In your comments, please show respect for each other and do not give advice. Please consider that your choice of words has the power to reduce stigma and change opinions (ie, "person struggling with substance use" vs. "addict", "use" vs. "abuse"...)

  1. Jezabelle:
    As the Program Director of a Social Model program, a unique model within the DPH Residential Treatment system, I would offer something to think about that has been at the foundation of our approach to working with men over the years. It might seem overtly un-realistic and naive at first glance, but let me assure you that it has been “crafted” (sic!) by years of experience working with men who arrive here with the appearance of hopelessness and helplessness, and with attitudes that at first glance seem rooted in profound anti-social behavioral disorders. At first glance….
    Over the years, we have noticed a distinction with a significant difference between two approaches one often finds in the treatment world. Let me outline them for you…
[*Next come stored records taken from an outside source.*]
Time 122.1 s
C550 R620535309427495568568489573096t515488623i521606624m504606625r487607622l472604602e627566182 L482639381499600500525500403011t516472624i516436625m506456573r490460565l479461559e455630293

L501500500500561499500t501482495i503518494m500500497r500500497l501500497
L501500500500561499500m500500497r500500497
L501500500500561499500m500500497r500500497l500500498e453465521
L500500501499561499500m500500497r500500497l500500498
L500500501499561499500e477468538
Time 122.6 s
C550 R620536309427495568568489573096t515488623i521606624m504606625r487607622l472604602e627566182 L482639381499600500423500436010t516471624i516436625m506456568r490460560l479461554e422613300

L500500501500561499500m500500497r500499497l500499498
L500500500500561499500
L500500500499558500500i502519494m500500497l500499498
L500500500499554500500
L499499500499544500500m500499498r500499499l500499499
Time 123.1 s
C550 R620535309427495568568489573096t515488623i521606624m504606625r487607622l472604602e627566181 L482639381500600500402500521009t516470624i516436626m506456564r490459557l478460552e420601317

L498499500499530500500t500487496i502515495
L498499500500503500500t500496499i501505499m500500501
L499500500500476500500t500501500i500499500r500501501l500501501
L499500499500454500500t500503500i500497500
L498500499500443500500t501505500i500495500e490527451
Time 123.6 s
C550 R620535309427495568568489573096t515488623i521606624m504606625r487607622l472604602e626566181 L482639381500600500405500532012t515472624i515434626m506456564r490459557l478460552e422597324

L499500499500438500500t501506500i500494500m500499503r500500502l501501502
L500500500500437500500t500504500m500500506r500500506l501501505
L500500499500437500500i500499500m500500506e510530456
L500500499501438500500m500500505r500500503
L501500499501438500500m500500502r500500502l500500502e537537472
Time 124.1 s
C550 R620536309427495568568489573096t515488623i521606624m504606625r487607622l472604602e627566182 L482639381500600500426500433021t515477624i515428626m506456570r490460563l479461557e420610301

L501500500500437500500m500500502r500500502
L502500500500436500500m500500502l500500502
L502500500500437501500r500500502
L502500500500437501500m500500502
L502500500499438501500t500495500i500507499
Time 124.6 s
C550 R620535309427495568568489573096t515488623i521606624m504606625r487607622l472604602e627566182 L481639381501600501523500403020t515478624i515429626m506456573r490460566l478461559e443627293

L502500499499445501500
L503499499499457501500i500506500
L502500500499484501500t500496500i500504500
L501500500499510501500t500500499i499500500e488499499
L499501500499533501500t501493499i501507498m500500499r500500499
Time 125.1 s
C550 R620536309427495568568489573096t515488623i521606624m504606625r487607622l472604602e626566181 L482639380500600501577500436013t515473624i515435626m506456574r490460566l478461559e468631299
    An “Addiction based” program is apt to meet someone at the door when you knock and say: “You say you want to enter, you want to cross our threshold and seek refuge from the storm of your addiction. In order to do so, you must sever all ties with your old way of life. All of those ties are based on pathology, impaired value systems, and maladaptive behaviors. You must lose all external symbols of your connections with your sickness. You must cut your hair, shave your beard, lose your jewelry. Stop being all that you have been so that you can begin to establish a foothold in recovery.”
    A “Recovery Program” (or Social Model Program) is apt to meet you at the door when you knock and say: “Hooray! You made it! You have a fatal illness for which there is no cure, and despite of that fact in your life, you have survived long enough to get here. You must have great talent, creativity and resourcefulness to have done so. Welcome, please come in AS YOU ARE! We will help you take all of that talent, creativity and resourcefulness and help you channel it into ways that are consistent with the restoration of your health and sanity, and with a recovering way of life.”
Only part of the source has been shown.